Olivia se releva brusquement et le contempla d’un air furieux.

– Je suis en colère, je suis furieuse et je vais faire une scène. Tu m’as traitée de façon abominable. Comment oses-tu me tromper puis essayer de me pousser à me sentir inadéquate en disant que tu as besoin d’une femme qui prenne soin de toi tout en laissant entendre que je ne l’ai pas fait ? C’est l’argument le plus manipulateur que j’aie jamais entendu.

– C’est inacceptable, entendit-elle une des femmes de la table d’à côté dire fermement. Vous faites bien de vous débarrasser d’un homme qui vous trompe, insulte votre cuisine et critique vos choix vestimentaires. Oubliez le problème des bas ; on ne l’avait même pas remarqué. Je ne crois pas qu’il ait dit que vous aviez une robe magnifique.
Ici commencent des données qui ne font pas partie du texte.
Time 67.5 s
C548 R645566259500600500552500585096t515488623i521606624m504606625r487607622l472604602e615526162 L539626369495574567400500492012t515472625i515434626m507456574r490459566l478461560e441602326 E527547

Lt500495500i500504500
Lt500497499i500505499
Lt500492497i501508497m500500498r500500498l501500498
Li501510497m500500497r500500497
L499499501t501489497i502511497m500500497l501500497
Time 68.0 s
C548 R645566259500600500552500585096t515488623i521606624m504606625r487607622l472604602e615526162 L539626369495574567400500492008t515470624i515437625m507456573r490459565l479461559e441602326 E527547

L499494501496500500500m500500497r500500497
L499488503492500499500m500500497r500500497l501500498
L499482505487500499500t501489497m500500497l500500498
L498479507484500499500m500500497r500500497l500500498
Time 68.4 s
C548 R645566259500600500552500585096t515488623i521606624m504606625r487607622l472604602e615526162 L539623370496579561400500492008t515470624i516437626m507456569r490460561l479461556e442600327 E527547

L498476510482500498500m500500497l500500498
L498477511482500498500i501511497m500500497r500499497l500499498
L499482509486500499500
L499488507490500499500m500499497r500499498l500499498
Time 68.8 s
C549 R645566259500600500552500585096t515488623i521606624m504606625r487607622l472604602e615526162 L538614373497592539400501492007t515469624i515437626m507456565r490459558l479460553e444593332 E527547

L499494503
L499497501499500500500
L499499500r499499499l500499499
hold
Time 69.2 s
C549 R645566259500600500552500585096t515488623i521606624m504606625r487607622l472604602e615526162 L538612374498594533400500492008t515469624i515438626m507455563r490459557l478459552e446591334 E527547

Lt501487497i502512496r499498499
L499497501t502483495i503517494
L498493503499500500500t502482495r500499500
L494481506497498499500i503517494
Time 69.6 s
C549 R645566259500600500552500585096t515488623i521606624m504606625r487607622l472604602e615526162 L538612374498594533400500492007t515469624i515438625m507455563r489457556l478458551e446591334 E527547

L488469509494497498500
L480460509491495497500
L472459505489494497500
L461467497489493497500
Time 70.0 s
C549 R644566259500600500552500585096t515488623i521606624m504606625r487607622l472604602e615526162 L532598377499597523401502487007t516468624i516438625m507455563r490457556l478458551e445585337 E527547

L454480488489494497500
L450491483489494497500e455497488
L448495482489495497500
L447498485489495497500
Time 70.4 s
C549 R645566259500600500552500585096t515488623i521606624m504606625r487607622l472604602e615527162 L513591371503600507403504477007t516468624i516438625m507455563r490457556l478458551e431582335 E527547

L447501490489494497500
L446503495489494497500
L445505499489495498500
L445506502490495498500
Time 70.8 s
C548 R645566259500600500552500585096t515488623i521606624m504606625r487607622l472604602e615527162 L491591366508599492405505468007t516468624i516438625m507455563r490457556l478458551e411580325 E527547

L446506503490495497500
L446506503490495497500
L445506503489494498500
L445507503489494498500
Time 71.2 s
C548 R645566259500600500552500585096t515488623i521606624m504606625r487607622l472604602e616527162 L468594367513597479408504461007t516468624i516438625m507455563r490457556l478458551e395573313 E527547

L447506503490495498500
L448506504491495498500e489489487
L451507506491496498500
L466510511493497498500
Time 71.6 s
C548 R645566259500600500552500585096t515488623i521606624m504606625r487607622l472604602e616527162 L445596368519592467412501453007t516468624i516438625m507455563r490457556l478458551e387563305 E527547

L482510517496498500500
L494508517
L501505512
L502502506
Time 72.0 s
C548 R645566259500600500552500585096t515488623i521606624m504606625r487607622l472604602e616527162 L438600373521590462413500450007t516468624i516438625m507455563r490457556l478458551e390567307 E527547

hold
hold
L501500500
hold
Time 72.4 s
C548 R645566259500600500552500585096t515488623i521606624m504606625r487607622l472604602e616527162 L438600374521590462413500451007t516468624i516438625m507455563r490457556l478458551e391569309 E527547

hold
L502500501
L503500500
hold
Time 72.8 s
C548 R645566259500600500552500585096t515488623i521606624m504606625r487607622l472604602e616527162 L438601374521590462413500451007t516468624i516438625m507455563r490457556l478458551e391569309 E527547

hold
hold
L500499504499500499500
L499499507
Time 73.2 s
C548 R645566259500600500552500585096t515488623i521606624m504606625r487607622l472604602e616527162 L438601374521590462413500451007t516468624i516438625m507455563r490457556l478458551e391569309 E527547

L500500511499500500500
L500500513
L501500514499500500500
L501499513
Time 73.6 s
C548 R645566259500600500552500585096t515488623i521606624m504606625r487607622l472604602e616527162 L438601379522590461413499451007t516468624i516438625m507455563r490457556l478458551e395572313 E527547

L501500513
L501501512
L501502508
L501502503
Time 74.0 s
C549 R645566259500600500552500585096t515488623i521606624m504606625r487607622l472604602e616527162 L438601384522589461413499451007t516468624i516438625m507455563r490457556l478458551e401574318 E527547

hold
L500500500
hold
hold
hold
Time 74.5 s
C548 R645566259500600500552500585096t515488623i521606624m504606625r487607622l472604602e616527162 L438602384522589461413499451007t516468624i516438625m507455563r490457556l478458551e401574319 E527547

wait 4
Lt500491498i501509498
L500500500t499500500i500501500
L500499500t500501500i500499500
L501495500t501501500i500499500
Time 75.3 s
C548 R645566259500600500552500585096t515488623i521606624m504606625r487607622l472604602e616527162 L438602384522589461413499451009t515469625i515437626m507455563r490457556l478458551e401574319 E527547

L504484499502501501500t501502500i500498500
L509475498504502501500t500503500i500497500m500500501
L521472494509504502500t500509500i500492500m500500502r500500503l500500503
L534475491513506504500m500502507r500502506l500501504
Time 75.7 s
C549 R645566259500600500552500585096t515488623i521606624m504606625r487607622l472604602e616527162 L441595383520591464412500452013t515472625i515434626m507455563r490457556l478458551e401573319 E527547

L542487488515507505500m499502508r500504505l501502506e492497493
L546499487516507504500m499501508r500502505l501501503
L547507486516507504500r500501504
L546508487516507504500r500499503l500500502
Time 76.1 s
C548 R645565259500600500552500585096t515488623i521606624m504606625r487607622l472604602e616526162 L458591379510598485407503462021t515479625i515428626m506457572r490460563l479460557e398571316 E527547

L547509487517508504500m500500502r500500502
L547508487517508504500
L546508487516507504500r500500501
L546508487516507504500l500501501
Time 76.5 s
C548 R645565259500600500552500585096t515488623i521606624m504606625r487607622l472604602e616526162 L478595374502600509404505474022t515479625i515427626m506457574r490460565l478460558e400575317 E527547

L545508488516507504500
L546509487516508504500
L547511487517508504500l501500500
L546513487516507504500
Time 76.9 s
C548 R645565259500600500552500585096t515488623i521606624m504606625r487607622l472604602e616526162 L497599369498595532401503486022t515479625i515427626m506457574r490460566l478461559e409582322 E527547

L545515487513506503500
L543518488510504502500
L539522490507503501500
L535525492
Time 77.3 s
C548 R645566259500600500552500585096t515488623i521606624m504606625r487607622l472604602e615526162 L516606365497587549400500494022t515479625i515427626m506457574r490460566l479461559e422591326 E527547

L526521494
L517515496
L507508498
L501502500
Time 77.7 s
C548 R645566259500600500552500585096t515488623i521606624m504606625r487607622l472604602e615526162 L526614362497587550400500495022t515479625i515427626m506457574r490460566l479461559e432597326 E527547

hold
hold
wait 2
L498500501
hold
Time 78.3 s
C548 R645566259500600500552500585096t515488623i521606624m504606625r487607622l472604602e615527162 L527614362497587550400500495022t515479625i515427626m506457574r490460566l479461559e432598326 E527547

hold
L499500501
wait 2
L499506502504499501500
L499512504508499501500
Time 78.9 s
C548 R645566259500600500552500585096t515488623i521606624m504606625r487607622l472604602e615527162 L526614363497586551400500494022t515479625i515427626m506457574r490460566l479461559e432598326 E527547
Pour chercher les défauts, il est plus doué.

– Vous êtes visiblement trop bonne pour lui et il se sent menacé par vous, dit une autre des femmes d’un ton obligeant.

– Il vous a montré son vrai visage et ce n’est pas reluisant, ma chérie, annonça la troisième.

– Merci, dit Olivia aux femmes.

Quand elle regarda dans le restaurant, elle remarqua que plusieurs des autres clients qui avaient assisté au drame hochaient la tête en sa faveur. Un jeune homme assis à une table près de la porte avait sorti son téléphone et se préparait à filmer la scène.

Matt, le visage rouge comme une tomate, contemplait fixement la nappe amidonnée.

– Je – Je ne voulais pas dire ça, marmonna-t-il. Écoute, pourquoi ne pas aller ailleurs pour en discuter ?

Il semblait avoir très envie que la terre, ou peut-être le carrelage en granit du restaurant, s’ouvre par magie pour l’engloutir.

En fait, il allait devoir quitter Villa 49 et passer devant tous ces gens qui, soudain, désapprouvaient tous Matt Glenn. Il serait jugé à chaque pas et Olivia décida qu’il devrait supporter cette honte tout seul.

– Je m’en vais, dit-elle moins fort. Si tu n’as pas dégagé tes affaires de mon appartement à vingt-deux heures ce soir, je donne tout le reste à des organisations caritatives.

Son regard tomba sur le magnifique vin rouge toscan, qu’elle avait choisi avec tant de soin et de passion. Même si elle n’avait pas pu tester la nourriture, elle refusait de partir en laissant ce vin.

– Cette bouteille est à moi.

Elle enleva la bouteille de la table, serrant la main autour du verre sombre et frais.

– Tu la verras sur la note.

Les femmes de la table d’à côté commencèrent à applaudir.

Olivia prit son sac à main, se retourna et partit solennellement vers la porte.